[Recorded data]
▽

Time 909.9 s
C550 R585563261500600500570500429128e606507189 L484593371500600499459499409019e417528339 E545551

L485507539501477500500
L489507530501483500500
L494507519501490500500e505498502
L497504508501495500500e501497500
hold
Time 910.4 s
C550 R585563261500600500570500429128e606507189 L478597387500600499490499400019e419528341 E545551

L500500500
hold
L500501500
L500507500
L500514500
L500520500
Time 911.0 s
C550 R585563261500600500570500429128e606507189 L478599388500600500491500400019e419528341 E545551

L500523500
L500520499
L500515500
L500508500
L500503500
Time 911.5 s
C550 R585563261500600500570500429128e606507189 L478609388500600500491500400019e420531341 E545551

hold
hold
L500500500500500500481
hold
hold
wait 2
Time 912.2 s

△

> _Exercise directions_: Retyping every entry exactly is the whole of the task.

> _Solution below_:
Time 909.9 s
C550 R585563261500600500570500429128e606507189 L484593371500600499459499409019e417528339 E545551

L485507539501477500500
L489507530501483500500
L494507519501490500500e505498502
L497504508501495500500e501497500
hold
Time 910.4 s
C550 R585563261500600500570500429128e606507189 L478597387500600499490499400019e419528341 E545551

L500500500
hold
L500501500
L500507500
L500514500
L500520500
Time 911.0 s
C550 R585563261500600500570500429128e606507189 L478599388500600500491500400019e419528341 E545551

L500523500
L500520499
L500515500
L500508500
L500503500
Time 911.5 s
C550 R585563261500600500570500429128e606507189 L478609388500600500491500400019e420531341 E545551

hold
hold
L500500500500500500481
hold
hold
wait 2
Time 912.2 s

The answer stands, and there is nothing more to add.